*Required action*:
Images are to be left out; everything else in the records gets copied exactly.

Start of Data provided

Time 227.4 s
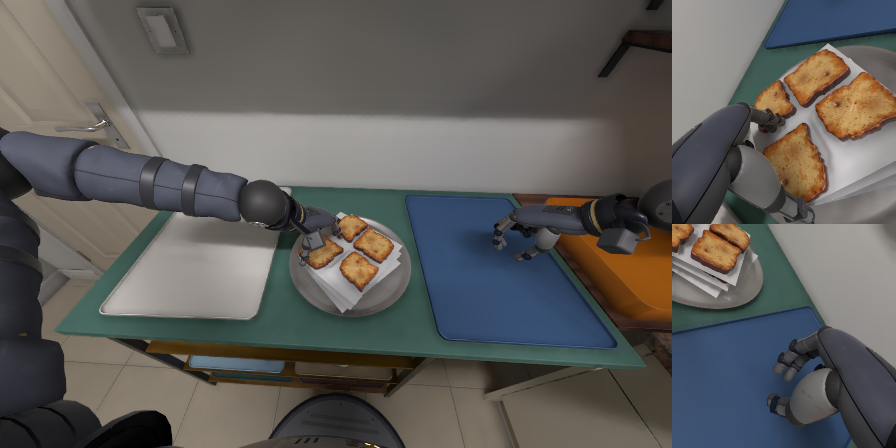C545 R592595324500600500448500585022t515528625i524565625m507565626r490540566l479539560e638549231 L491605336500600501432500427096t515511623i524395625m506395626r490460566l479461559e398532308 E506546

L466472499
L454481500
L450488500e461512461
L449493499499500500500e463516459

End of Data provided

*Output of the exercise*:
Time 227.4 s
C545 R592595324500600500448500585022t515528625i524565625m507565626r490540566l479539560e638549231 L491605336500600501432500427096t515511623i524395625m506395626r490460566l479461559e398532308 E506546

L466472499
L454481500
L450488500e461512461
L449493499499500500500e463516459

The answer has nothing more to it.